Now, what you are doing is using the Argument from Authority. I am supposed to believe MacDonald because he is a paleontologist. But that isn't how it works. Who he is isn't important; the important thing is what the data is..
lucaspa said:Now, if you had read thru the book review a bit farther, you would have seen that MacDonald may have a couple of problems, both professional and personal as it relates to professional.
1 "Unfortunately, he does not include a bibliography of peer-reviewed literature dealing with professional appraisal of his discovered material."
This is professional in that it is poor scholarship.

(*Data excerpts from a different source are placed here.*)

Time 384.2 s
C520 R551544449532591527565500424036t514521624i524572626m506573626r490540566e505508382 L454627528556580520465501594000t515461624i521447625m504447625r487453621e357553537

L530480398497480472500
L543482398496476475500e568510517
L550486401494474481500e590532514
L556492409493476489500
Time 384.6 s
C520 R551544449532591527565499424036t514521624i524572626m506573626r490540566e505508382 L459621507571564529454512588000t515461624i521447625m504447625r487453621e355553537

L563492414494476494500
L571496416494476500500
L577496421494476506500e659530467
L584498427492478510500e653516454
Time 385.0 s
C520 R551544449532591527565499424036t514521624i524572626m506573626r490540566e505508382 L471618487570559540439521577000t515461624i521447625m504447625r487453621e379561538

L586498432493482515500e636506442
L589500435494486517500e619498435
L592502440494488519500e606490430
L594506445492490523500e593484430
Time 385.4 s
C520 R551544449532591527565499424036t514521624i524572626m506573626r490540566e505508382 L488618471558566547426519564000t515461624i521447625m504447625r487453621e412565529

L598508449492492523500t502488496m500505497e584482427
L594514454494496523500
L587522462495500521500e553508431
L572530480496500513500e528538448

2. "His self-professed sensitivity to criticism also highlights the importance to ichnologists (or scientists in general) to keep themselves separate themselves from the results of their work, a good reminder to all of us when we find ourselves feeling embattled over whether a worm turned one way or another 400 million years ago."
This is personal that affects his profession. It is also just what you are doing. MacDonald takes criticism of the results of his work as criticism of him as a person. I criticize Cuozzo for the results of his work -- failure to consider alternative hypotheses -- and you take that as criticism of Cuozzo as a person.
You must separate yourself from your ideas and methodology. Otherwise we end up fighting duels and never making any progress on sorting out reality.
Now, what we are discussing are two claims:
1. That the descriptions of behemoth and leviathan fit dinos or aquatic reptiles.
2. That the the pictures are really of dinos.
So far you haven't addressed any of my arguments concerning that.
I assume you will get to those eventually.